I apologize in advance for the unnecessarily convoluted example, but
it's one solid case which fails on my scheduler and where I can get
LLVM to produce a graph that shows my question clearly.
I have a small piece of code like this which I'm compiling for x86-64 with
-O3:
--------------------------------------------------
unsigned long long x = 0;
for (long long i=0; i<500000; ++i) {
i += i;
x -= 123;
x *= i;
x += 456;
}
--------------------------------------------------
The optimizer removes the i += i; operation, hardcodes the fact that
there are 19 loops, and counts down instead of up. This is irrelevant
to the problem, but makes the graph clearer.
The loop body produces the following SelectionDAG:
http://i.imgur.com/tmJBZ.png
The JNE_4 near the root of the graph depends on the flag produced by
the DEC64_32r, through a CopyToReg node. Other nodes that write to the
flags, such as the ADD64rr nodes on the left are not linked to the
DEC64_32rr node with a WAW edge. I'm assuming that this is because
they are not hardcoded to output to EFLAGS, but rather to a virtual
register, and the aforementioned CopyToReg node takes the virtual
output from DEC64_32rr and puts it in EFLAGS.

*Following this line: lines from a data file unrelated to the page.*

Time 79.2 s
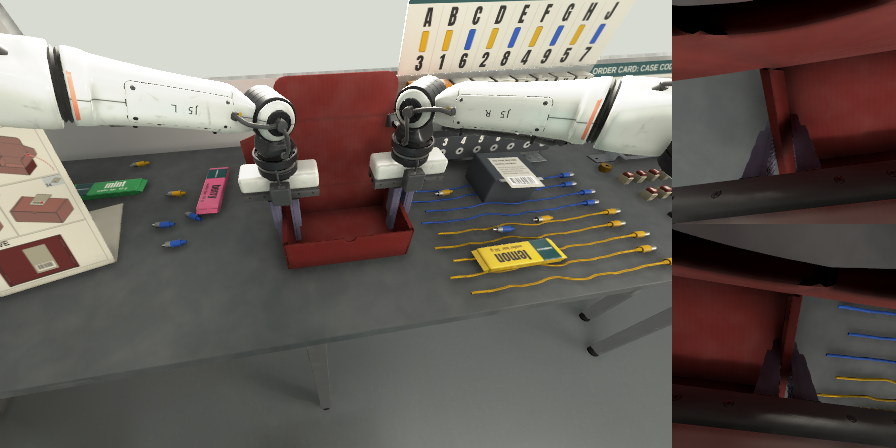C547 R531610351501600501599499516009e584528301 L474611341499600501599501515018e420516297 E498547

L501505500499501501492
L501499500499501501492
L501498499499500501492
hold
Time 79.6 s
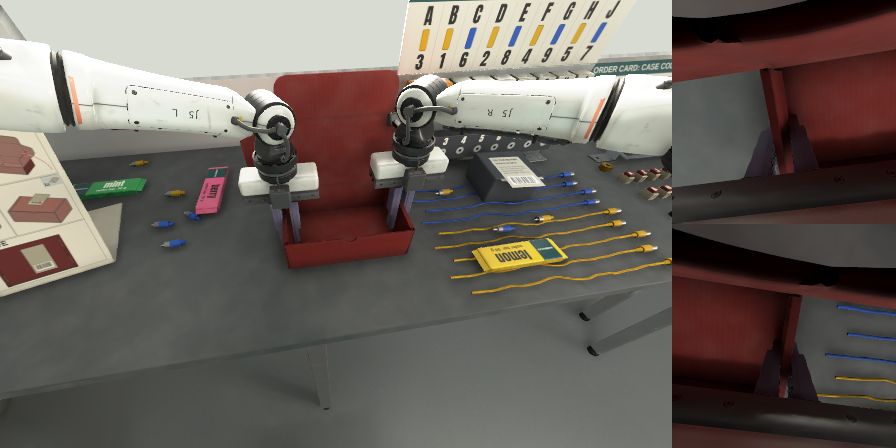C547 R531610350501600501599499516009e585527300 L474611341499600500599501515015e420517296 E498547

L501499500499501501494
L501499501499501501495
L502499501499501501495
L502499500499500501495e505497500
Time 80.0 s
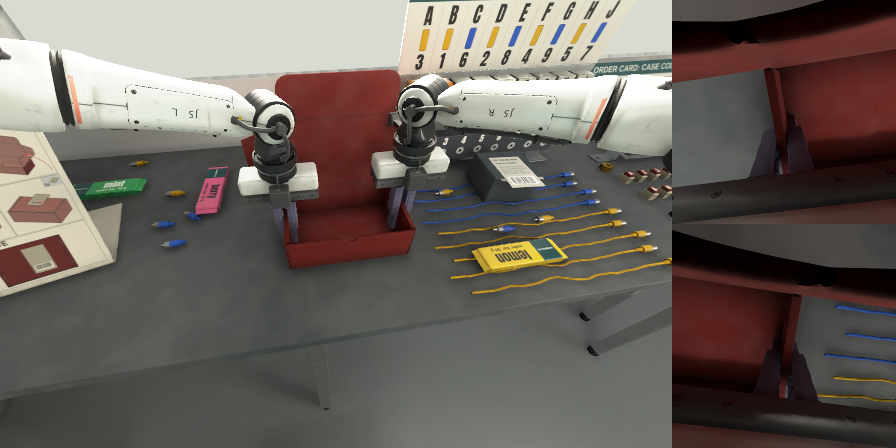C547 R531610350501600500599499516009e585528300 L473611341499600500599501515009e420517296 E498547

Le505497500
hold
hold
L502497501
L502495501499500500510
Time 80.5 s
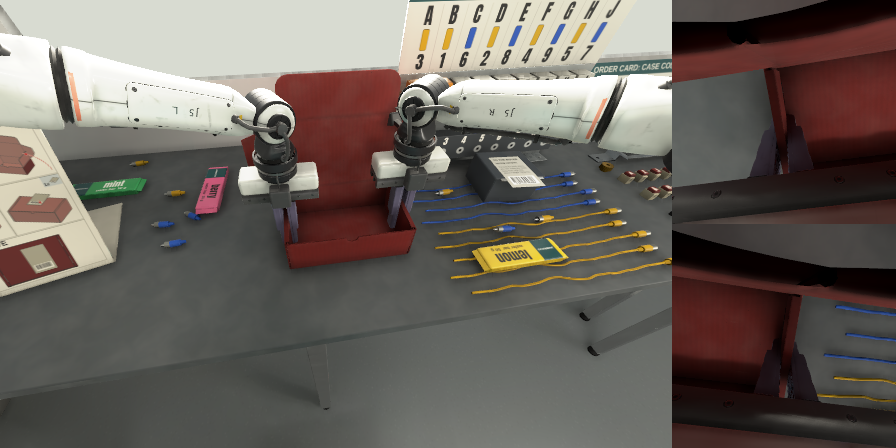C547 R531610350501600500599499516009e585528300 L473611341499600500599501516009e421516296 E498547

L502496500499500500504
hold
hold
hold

The SelectionDAG is then converted to the following ScheduleDAG:
http://i.imgur.com/S1uWQ.png
Here we can see that the JNE_4 and its CopyToReg neighbor are merged
into a single SUnit and are linked to DEC64_32rr with a data
dependency and to TokenFactor with an order dependency. There's still
no indication that TokenFactor or any of the nodes above it may
overwrite the flags created by DEC64_32rr, again, presumably because
JNE_4's CopyToReg takes care of moving DEC64_32rr's flag output to
EFLAGS.
Now we come to the actual problem. As far as the graph is concerned,
there is nothing preventing us from scheduling SU2 (DEC64_32rr) before
any of the other flag-affecting nodes, such as SU10. One such schedule
is 8-13-12-14-3-11-2-7-10-5-6-9-4-1-0 (which is, incidentally, what my
scheduler produces). However, when we look at the code generated from
such a schedule, we see this:
--------------------------------------------------
.LBB0_1: # %bb
# =>This Inner Loop Header: Depth=1
addq $-123, %rdx
leaq (%rax,%rax), %rsi
imulq %rdx, %rsi
decl %ecx
leaq 1(%rax,%rax), %rax
addq $456, %rsi # imm = 0x1C8
movq %rsi, %rdx
jne .LBB0_1
--------------------------------------------------
In this case, the flags set by "decl %ecx" are overwritten by the ones
produced by "addq $456, %rsi", which causes "jne .LBB0_1" to
use the
wrong value. The CopyToReg that was supposed to deliver decl's flags
output to jne is nowhere to be seen. I understand that it's usually a
conceptual rather than physical instruction and is optimized out, but
given the above schedule, it is necessary for code correctness.
Compiling the same piece of code using the list-burr or fast
schedulers produces valid code, so they must be able to recognize the
hidden dependency. However, I can't see how they are doing it. Can
someone please shed some light on this issue?
Thanks!
Regards,
Max